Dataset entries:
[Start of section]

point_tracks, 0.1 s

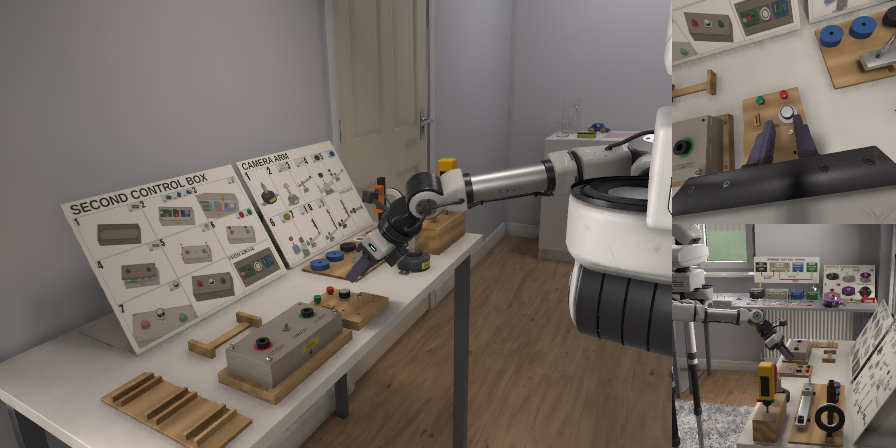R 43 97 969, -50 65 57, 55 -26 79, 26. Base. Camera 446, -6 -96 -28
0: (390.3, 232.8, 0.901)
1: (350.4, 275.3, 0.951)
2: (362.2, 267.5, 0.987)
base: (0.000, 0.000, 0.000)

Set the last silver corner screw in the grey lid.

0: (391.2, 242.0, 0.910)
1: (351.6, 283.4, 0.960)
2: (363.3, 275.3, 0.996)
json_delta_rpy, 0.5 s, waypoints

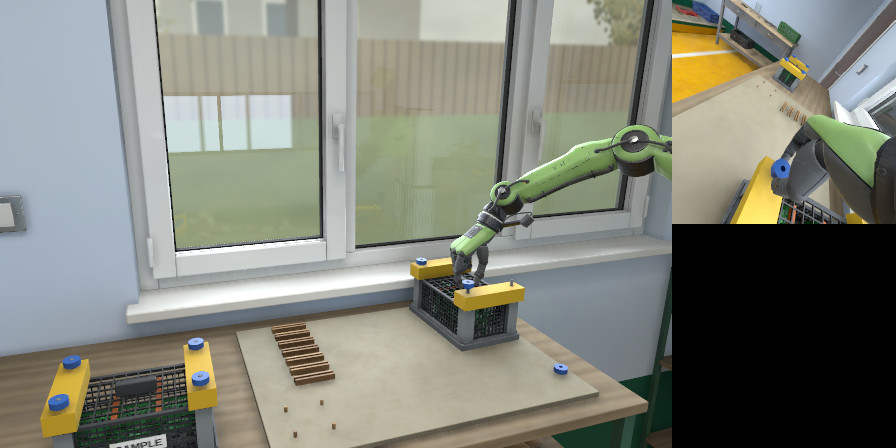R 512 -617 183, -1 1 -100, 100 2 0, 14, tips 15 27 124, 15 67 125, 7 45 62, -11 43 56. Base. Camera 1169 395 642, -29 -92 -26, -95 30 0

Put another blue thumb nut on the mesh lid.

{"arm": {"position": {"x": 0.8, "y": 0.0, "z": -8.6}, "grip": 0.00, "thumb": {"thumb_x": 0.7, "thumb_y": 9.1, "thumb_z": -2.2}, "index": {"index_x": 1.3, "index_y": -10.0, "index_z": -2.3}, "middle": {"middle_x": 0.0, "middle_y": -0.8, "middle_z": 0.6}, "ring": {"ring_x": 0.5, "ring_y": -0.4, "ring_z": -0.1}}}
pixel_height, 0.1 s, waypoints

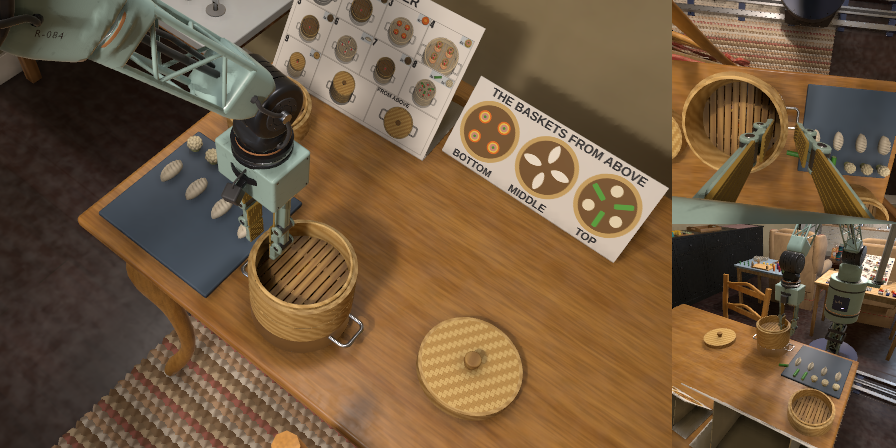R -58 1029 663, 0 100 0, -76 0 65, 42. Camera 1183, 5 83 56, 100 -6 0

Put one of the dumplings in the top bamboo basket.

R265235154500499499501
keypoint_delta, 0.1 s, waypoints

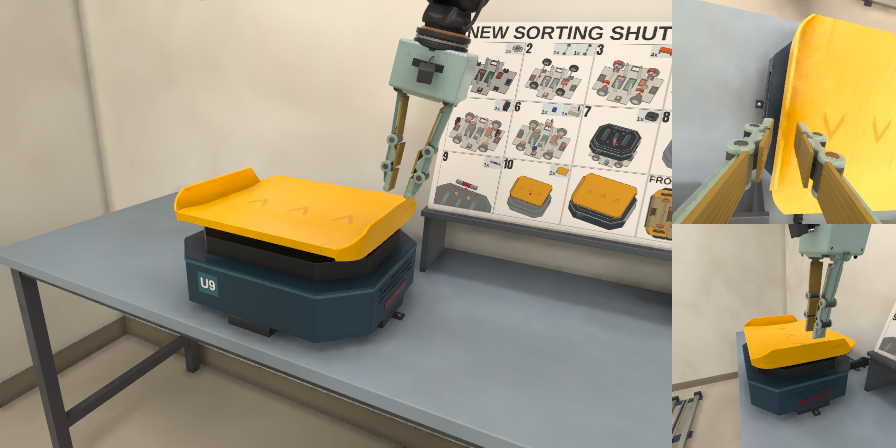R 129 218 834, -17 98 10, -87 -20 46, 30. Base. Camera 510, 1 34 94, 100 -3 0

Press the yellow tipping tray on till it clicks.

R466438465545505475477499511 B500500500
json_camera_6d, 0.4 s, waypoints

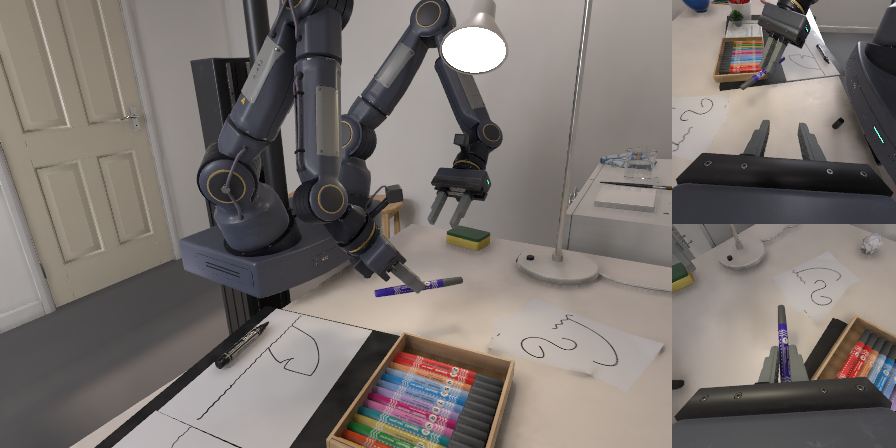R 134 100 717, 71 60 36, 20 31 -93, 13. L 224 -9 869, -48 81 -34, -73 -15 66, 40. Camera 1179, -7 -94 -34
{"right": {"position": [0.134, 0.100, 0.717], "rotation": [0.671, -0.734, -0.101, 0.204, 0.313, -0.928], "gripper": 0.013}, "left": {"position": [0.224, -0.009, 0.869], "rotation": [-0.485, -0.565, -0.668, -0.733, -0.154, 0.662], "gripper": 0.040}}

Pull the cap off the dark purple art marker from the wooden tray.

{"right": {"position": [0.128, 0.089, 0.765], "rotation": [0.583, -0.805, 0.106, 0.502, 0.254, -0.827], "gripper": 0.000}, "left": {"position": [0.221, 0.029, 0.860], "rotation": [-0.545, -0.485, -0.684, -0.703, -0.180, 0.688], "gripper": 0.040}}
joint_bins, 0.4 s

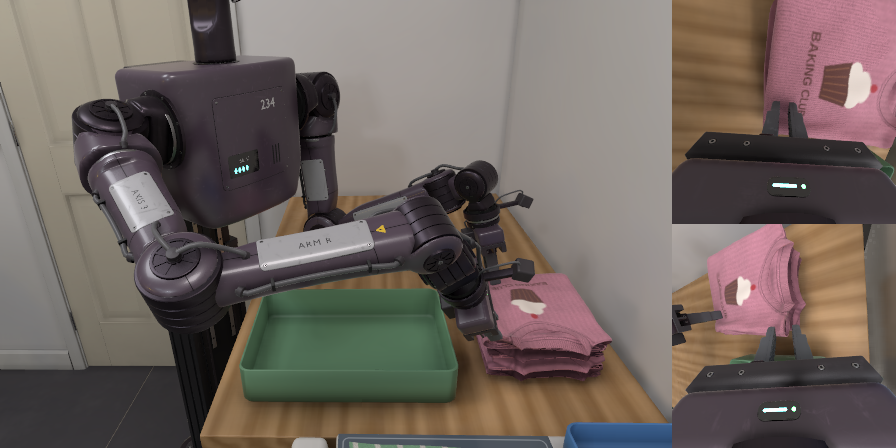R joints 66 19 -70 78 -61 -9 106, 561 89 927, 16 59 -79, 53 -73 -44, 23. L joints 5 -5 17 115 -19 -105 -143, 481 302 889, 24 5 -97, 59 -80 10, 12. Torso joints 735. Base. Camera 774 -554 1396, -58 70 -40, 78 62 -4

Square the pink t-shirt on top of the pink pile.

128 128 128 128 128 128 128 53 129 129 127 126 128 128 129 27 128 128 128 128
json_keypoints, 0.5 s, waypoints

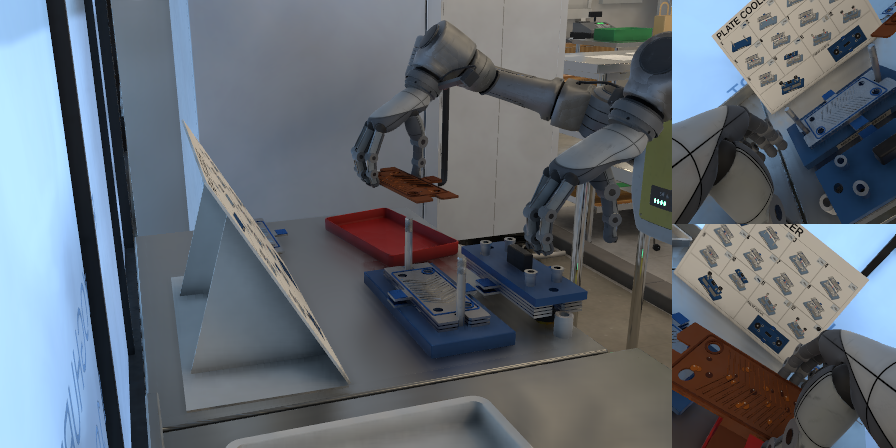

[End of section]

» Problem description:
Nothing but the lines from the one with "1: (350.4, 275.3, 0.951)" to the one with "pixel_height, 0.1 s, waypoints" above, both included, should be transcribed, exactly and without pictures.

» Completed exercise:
1: (350.4, 275.3, 0.951)
2: (362.2, 267.5, 0.987)
base: (0.000, 0.000, 0.000)

Set the last silver corner screw in the grey lid.

0: (391.2, 242.0, 0.910)
1: (351.6, 283.4, 0.960)
2: (363.3, 275.3, 0.996)
json_delta_rpy, 0.5 s, waypoints

R 512 -617 183, -1 1 -100, 100 2 0, 14, tips 15 27 124, 15 67 125, 7 45 62, -11 43 56. Base. Camera 1169 395 642, -29 -92 -26, -95 30 0

Put another blue thumb nut on the mesh lid.

{"arm": {"position": {"x": 0.8, "y": 0.0, "z": -8.6}, "grip": 0.00, "thumb": {"thumb_x": 0.7, "thumb_y": 9.1, "thumb_z": -2.2}, "index": {"index_x": 1.3, "index_y": -10.0, "index_z": -2.3}, "middle": {"middle_x": 0.0, "middle_y": -0.8, "middle_z": 0.6}, "ring": {"ring_x": 0.5, "ring_y": -0.4, "ring_z": -0.1}}}
pixel_height, 0.1 s, waypoints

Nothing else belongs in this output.